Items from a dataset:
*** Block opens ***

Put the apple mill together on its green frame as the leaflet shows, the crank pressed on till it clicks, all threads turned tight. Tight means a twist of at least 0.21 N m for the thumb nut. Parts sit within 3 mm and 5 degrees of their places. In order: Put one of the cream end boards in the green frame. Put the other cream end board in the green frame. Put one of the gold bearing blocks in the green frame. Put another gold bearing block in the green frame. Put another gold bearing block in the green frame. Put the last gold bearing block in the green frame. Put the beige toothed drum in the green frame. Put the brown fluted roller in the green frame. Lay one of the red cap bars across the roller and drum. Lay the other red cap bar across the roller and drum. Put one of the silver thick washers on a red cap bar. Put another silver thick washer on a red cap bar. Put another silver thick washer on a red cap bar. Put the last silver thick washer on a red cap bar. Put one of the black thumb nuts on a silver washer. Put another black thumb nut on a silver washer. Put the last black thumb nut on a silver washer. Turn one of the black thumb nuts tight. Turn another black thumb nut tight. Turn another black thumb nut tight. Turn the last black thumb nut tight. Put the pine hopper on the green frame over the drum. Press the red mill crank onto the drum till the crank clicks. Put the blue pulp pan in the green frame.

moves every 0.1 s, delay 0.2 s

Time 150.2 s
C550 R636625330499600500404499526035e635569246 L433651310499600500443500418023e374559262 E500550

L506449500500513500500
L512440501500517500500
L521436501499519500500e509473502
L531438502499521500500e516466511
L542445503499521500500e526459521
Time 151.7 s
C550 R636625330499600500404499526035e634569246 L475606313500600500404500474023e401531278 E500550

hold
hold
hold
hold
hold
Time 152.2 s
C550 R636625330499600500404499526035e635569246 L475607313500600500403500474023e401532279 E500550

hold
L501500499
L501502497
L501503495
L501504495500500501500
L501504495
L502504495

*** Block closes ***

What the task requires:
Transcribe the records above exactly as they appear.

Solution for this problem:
Put the apple mill together on its green frame as the leaflet shows, the crank pressed on till it clicks, all threads turned tight. Tight means a twist of at least 0.21 N m for the thumb nut. Parts sit within 3 mm and 5 degrees of their places. In order: Put one of the cream end boards in the green frame. Put the other cream end board in the green frame. Put one of the gold bearing blocks in the green frame. Put another gold bearing block in the green frame. Put another gold bearing block in the green frame. Put the last gold bearing block in the green frame. Put the beige toothed drum in the green frame. Put the brown fluted roller in the green frame. Lay one of the red cap bars across the roller and drum. Lay the other red cap bar across the roller and drum. Put one of the silver thick washers on a red cap bar. Put another silver thick washer on a red cap bar. Put another silver thick washer on a red cap bar. Put the last silver thick washer on a red cap bar. Put one of the black thumb nuts on a silver washer. Put another black thumb nut on a silver washer. Put the last black thumb nut on a silver washer. Turn one of the black thumb nuts tight. Turn another black thumb nut tight. Turn another black thumb nut tight. Turn the last black thumb nut tight. Put the pine hopper on the green frame over the drum. Press the red mill crank onto the drum till the crank clicks. Put the blue pulp pan in the green frame.

moves every 0.1 s, delay 0.2 s

Time 150.2 s
C550 R636625330499600500404499526035e635569246 L433651310499600500443500418023e374559262 E500550

L506449500500513500500
L512440501500517500500
L521436501499519500500e509473502
L531438502499521500500e516466511
L542445503499521500500e526459521
Time 151.7 s
C550 R636625330499600500404499526035e634569246 L475606313500600500404500474023e401531278 E500550

hold
hold
hold
hold
hold
Time 152.2 s
C550 R636625330499600500404499526035e635569246 L475607313500600500403500474023e401532279 E500550

hold
L501500499
L501502497
L501503495
L501504495500500501500
L501504495
L502504495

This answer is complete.